Dairy farmers supplying Sainsbury’s are set to receive “real and substantial” premiums for their liquid milk, with help from a multi-million pound investment from the supermarket, chief executive Justin King said today.
Speaking a the NFU conference in Birmingham, Mr King said members of the supermarket’s Dairy Development Group would not receive a higher prices for their milk unless it provided extra customer benefits.
However, he said “multiple millions of pounds” would be available for the anticipated 450 members of their supply group to invest in schemes which would add value to their products.
“We expect to pay more for milk, but we will only pay a premium for what will add value for our consumers,” Mr King told delegates.
“These benefits have to be tangible – we will not prop up inefficient businesses or buck the market.

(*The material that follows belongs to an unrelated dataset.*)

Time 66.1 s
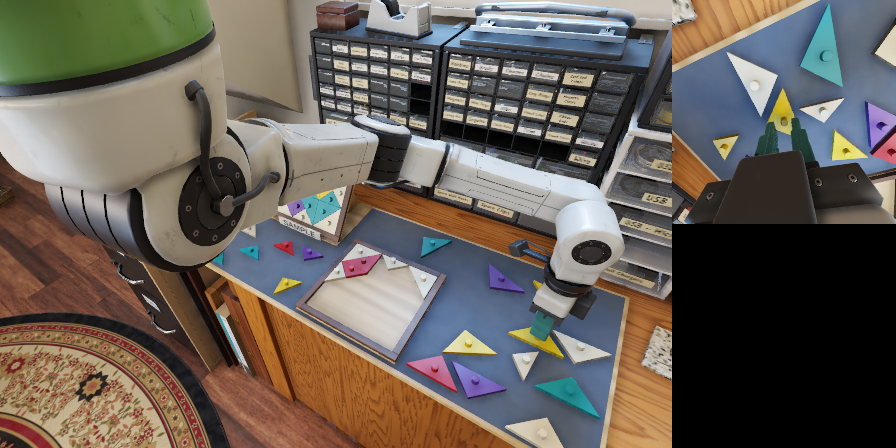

“Things like environmental issues and animal husbandry are things customers will value and will allow us to pay a premium for. We expect this premium to be real and substantial.”
Mr King said members of Sainsbury’s Dairy Development Group, which is expected to be formed by the end of April, would receive higher premiums as soon as they met the supermarket’s “higher standards”.
Those members who did not meet those standards would receive investment from the supermarket to cover the costs of meeting them, he said.
Mr King said the supermarket was committed to working with farmers, and had built upon its Partnership in Livestock scheme to include lamb, with a similar scheme to include pork in the pipeline.
“There is increased interest in British products, and that is a huge opportunity for British farmers,” he said.
“It is very clear that if we don’t secure long-term, guaranteed and profitable supply chains, then we won’t be able to give our customers what they want.”